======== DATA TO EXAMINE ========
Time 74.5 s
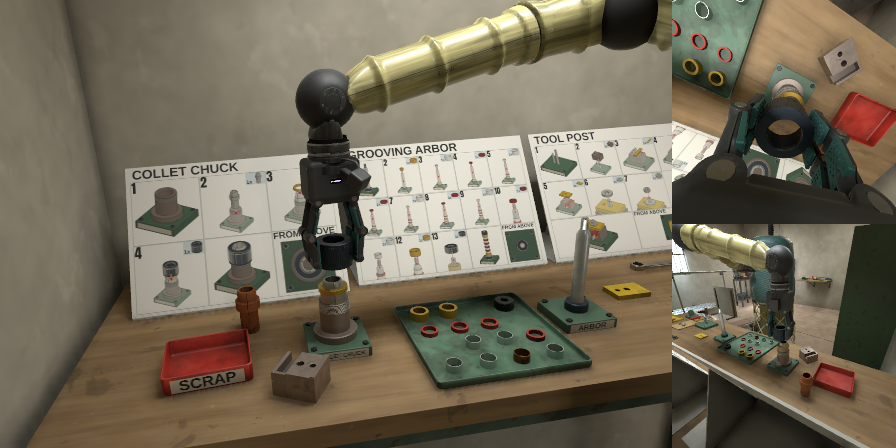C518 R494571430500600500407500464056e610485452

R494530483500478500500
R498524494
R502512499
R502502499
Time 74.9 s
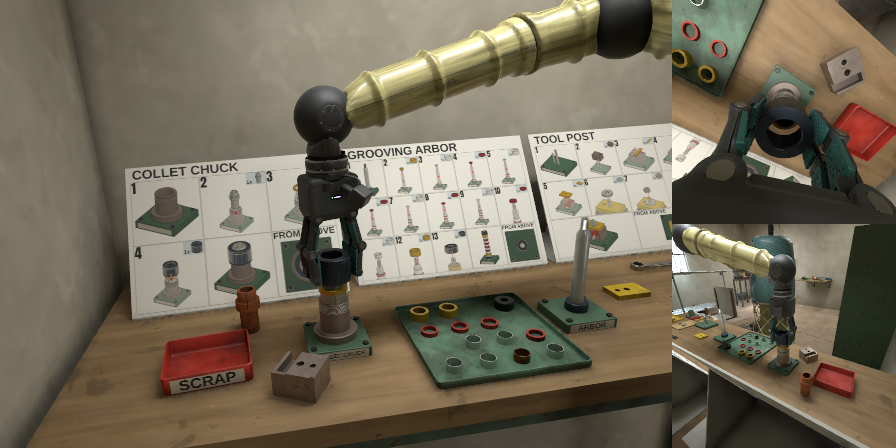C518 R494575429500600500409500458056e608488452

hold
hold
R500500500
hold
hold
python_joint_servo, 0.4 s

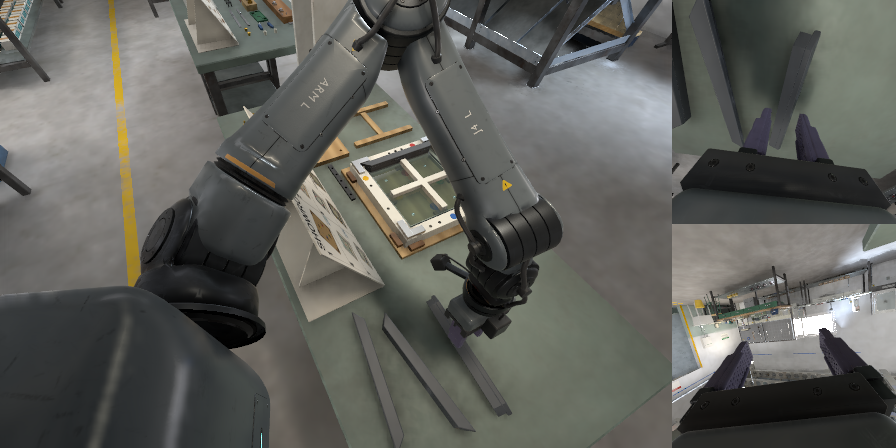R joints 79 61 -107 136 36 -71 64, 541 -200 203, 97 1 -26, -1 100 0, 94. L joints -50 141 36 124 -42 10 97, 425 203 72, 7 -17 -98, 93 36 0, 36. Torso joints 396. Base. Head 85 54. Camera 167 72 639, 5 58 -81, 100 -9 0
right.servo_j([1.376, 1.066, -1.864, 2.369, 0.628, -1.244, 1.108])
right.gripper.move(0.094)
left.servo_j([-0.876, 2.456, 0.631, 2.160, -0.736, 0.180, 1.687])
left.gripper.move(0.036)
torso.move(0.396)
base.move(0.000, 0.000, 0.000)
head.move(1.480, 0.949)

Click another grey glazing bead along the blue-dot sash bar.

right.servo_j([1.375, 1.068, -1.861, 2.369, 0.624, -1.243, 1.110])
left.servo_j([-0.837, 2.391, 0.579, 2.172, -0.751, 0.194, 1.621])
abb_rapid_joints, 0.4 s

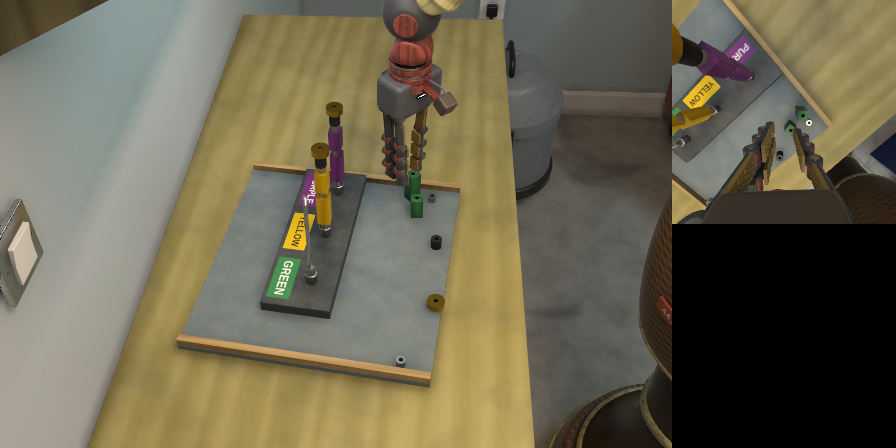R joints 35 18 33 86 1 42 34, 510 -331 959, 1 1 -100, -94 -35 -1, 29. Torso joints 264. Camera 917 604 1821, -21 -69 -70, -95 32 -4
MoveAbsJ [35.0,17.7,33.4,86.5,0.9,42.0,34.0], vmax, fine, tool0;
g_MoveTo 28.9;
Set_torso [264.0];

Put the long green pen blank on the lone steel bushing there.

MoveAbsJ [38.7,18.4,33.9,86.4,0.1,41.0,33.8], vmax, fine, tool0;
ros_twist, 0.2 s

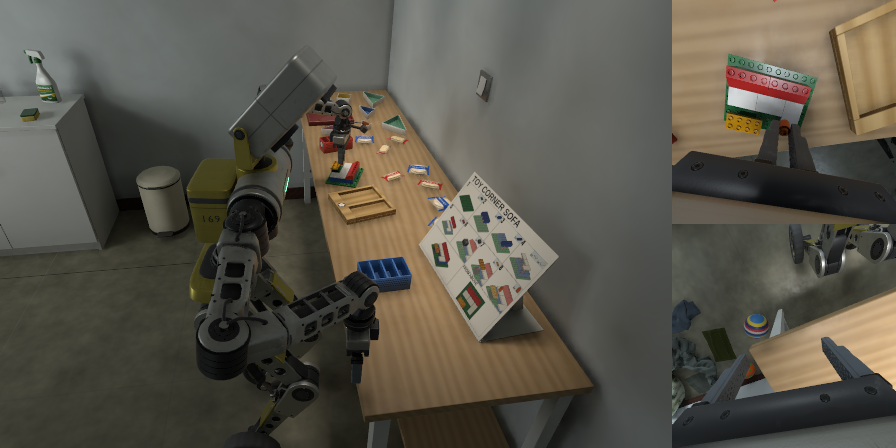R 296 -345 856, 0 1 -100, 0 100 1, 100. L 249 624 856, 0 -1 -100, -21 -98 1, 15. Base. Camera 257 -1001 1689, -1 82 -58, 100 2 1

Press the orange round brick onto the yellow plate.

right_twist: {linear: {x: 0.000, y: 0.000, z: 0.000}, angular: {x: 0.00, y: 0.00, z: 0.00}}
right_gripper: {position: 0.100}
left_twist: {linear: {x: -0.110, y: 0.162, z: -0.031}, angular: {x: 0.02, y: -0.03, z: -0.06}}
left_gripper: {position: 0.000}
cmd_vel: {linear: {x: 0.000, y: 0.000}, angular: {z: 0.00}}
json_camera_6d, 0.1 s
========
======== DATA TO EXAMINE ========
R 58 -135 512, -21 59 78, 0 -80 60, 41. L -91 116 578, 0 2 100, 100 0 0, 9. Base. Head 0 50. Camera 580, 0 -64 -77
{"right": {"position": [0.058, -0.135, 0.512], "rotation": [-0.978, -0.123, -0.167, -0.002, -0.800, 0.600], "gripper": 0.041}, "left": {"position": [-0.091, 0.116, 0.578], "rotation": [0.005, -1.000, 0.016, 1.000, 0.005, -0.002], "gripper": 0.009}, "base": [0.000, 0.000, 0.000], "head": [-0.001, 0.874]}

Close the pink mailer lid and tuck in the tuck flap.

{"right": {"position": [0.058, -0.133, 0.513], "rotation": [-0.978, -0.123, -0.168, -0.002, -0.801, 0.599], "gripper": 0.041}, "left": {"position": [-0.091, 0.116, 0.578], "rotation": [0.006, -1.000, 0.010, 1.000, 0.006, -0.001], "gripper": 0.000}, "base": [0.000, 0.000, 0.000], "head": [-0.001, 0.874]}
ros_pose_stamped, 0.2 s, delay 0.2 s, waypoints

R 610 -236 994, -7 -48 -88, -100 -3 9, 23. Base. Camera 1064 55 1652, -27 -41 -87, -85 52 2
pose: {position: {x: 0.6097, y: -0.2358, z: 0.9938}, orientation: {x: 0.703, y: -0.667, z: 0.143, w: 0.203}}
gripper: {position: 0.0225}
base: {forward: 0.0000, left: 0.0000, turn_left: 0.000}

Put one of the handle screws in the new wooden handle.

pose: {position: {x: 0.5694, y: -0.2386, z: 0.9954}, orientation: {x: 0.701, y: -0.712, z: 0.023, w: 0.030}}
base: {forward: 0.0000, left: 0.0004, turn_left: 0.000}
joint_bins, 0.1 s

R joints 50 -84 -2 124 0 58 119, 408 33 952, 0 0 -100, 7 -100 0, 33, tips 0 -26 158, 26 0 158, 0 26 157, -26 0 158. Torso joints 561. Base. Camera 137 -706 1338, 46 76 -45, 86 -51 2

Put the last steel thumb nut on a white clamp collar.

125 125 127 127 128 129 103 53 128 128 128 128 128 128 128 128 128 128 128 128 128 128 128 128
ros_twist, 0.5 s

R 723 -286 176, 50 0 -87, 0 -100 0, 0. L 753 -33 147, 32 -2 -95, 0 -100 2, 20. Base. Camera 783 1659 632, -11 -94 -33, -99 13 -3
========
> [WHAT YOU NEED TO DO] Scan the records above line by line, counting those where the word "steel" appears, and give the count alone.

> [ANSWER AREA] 2